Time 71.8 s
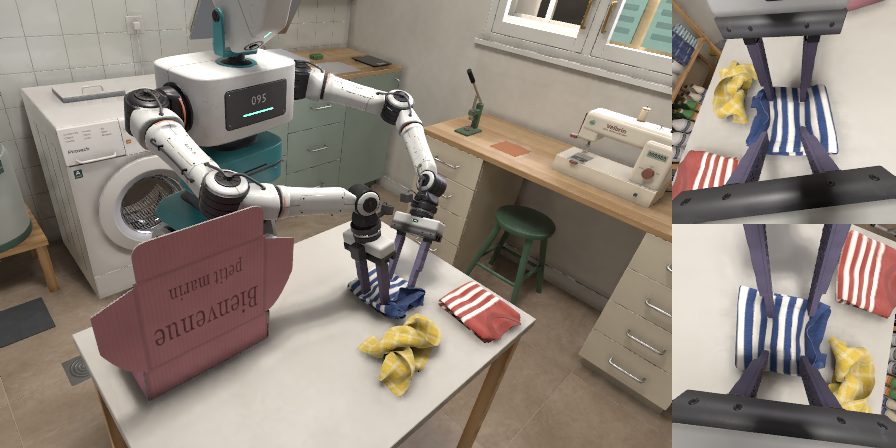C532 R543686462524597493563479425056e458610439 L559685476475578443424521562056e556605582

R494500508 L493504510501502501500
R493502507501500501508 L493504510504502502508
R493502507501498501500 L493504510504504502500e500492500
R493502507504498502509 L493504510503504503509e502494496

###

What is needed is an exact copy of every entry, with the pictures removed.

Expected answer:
Time 71.8 s
C532 R543686462524597493563479425056e458610439 L559685476475578443424521562056e556605582

R494500508 L493504510501502501500
R493502507501500501508 L493504510504502502508
R493502507501498501500 L493504510504504502500e500492500
R493502507504498502509 L493504510503504503509e502494496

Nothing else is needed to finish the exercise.